Dunque, avevamo anticipato, le Sirene, ovvero l’episodio più musicale dell’Ulysses …
Joyce stesso scrisse in una lettera ad Harriet Shaw Weaver che in questo episodio intendeva rappresentare «the seduction of music beyond which Ulysses travels».
Wagner aveva affermato che «tutte le arti aspirano alla musica», mentre Mallarmé aveva argomentato che la musica doveva lavorare utilizzando relazioni già stabilite dalle parole, e Joyce, pur essendo un cantante, si schierò, diciamo, dalla stessa parte. Per lui tutta la musica aspira alla condizione di linguaggio, ed essendo portata a quella condizione nell’episodio delle Sirene, si rivela meno che “suprema”. Dopo aver completato l’episodio, Joyce disse a un amico che la musica non gli interessava più, dal momento che ormai ne aveva «scoperto tutti i trucchi».

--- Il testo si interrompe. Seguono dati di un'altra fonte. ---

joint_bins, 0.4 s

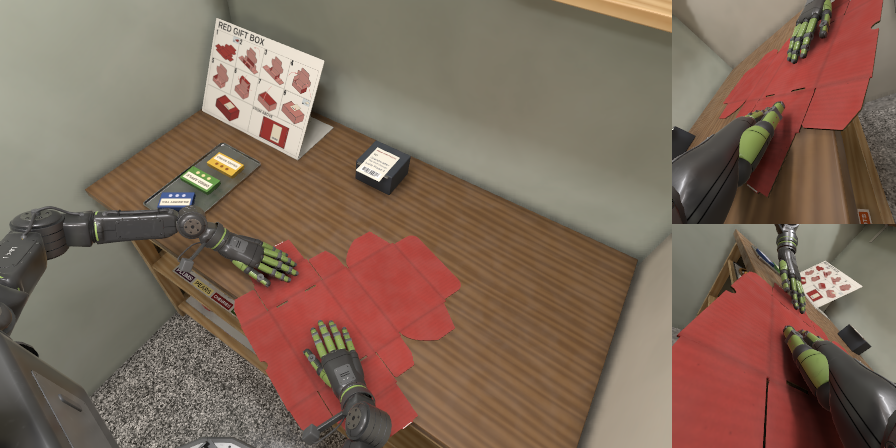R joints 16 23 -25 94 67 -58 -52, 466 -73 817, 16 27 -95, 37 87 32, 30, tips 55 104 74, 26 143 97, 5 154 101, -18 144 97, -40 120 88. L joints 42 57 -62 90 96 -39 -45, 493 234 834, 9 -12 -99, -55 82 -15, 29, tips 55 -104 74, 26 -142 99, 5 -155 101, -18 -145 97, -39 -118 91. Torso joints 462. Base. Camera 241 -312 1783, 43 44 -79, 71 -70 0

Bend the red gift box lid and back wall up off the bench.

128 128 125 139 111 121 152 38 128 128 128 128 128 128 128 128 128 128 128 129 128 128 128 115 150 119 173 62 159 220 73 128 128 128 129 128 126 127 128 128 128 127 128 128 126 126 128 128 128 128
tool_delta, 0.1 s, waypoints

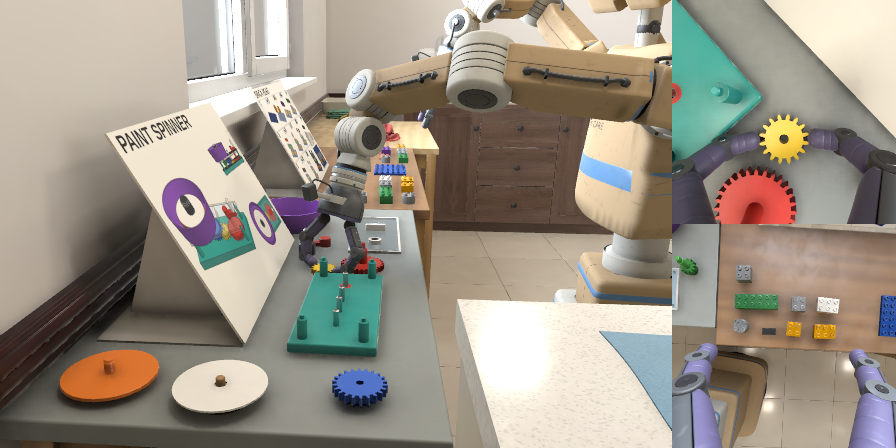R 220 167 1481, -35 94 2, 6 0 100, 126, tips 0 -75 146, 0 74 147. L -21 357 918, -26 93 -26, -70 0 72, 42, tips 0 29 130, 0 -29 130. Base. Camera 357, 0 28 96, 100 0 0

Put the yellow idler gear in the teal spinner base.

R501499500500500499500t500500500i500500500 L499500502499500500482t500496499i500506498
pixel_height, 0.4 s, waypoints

La peculiarità dell’episodio delle ‘Sirene’ sta proprio in questo. Joyce imita, evoca, maneggia, diciamo, tutti i manierismi e gli espedienti ritmici con grande umorismo fantastico. Nell’episodio vengono mostrati i Dublinesi che dividono il loro interesse nei confronti della musica vocale tra l’opera della scuola italiana e le ballate popolari.

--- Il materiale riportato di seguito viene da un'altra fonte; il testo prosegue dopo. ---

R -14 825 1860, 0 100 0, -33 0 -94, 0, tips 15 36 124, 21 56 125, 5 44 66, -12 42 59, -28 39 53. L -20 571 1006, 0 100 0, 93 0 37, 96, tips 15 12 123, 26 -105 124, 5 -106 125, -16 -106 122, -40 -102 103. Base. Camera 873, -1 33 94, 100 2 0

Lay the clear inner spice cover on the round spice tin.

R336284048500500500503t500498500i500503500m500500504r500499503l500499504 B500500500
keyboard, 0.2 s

Il bar dell’Ormond Hotel, da cui entrano ed escono gli attori drammatici, esiste tutt’ora come nel 1904, ma la sala in cui cantava Simon Dedalus e la sala da pranzo da cui Bloom e Richie Goulding ascoltano mentre mangiano, è scomparsa nella ricostruzione attuale.
In questo capitolo, Joyce utilizza ampliamente, com’è s’è detto, la musica da un punto di vista strutturale e stilistico. La tecnica impiegata nel capitolo è stata descritta come una “fuga per canonem” o, in altre parole, una fuga con invariabili congruenti ripetizioni di una tematica, termine che secondo Lawrence Levin, è nato dalla combinazione di due simili eppure distinte forme polifoniche: la fuga e il canone.
L’idea che sta alla base del canone e della fuga è l’imitazione, che consiste nella ripetizione, su una o più̀ voci, o parti strumentali, di un motivo melodico esposto dalla prima voce. Questo procedimento ebbe un enorme sviluppo tra il Quattrocento e il Cinquecento, come nel mottetto Sicut cervus di Pierluigi da Palestrina (1525-1594, per ascoltare cliccare QUI)
Nel canone un motivo melodico viene ripetuto in modo esatto da tutte le voci e in successione regolare. Esempio noto, per quanto elementare, è l’infantile Fra’ Martino la cui melodia si ripete di seguito e sempre uguale in tutte le voci (per ascoltare ma soprattutto “vedere” il canone cliccare QUI). In questo caso si tratta di un “canone all’unisono” mentre molto più̀ sfruttato in campo musicale è il canone nel quale il motivo principale si ripete a diversa altezza rispetto a quella d’inizio: cioè̀ “alla Seconda”, “alla Terza”, ecc. (come, per esempio, nella variazione 9 delle Goldberg Variation, per l’appunto alla Terza: cliccare QUI).
L’esempio più̀ antico di canone è la Rota inglese Sumer is icumen in (circa 1250) a 4 voci sostenute da un basso ostinato (per ascoltare cliccare QUI).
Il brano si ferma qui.